Il re e il bambino povero

calligrafia

calligrafia

Da solo, l’uomo non può arrivare al termine del viaggio interiore. Non dovreste tentare d’intraprendere da soli la Via. La guida è indispensabile. Colui che chiamiamo il re è la guida, e colui che chiamiamo il bambino povero è il cercatore.

Si racconta che il re Mahmud un giorno si ritrovò separato dal suo esercito. Il re stava cavalcando a buona andatura quando vide un bambino sulla riva di un fiume. Il fanciullo aveva lanciato la sua rete nell’acqua e sembrava molto triste.
“Bambino mio”, disse il re, “perché sei infelice? Non ho mai visto nessuno in uno stato simile”.

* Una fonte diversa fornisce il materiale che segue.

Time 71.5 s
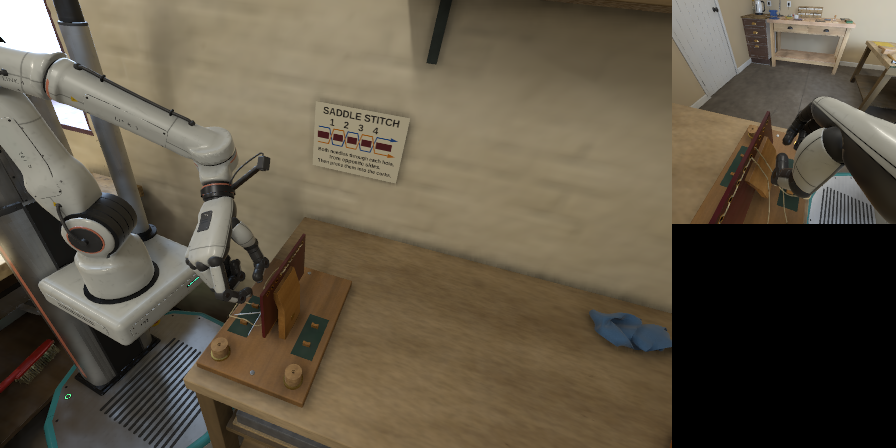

“Maestà”, rispose il ragazzo, “siamo sette fratelli e non abbiamo padre. Viviamo con nostra madre in povertà e senza sostegno. Io vengo qui ogni giorno con la mia rete sperando di pescare qualche pesce per la cena. Se non prendo niente di giorno, di sera non c’è niente da mangiare”.

“Bambino mio”, disse il re, “vuoi che ti aiuti nel tuo lavoro?”. Il bambino accettò e il re Mahmud gettò la rete. A contatto della mano regale, la rete si riempì di cento pesci.

* * *

Coloro che hanno studiato poco pensano spesso che i sistemi metafisici neghino ogni valore alle cose ‘di questo mondo”, oppure, al contrario, promettano grande abbondanza di benefici materiali.

Nel sufismo, invece, le ‘cose buone” che si ottengono non sono sempre metaforiche, ne inevitabilmente letterali. Questa parabola del grande ‘Aṭṭār, tratta dal suo Parlamento degli uccelli, viene usata sia in senso letterale che in senso simbolico.

Secondo i dervisci, una persona può acquisire beni materiali seguendo la Via sufi, se ciò è vantaggioso sia alla Via sia a se stessa. Allo stesso modo, il cercatore acquisirà capacità trascendenti nella misura in cui sarà in grado di utilizzarle correttamente.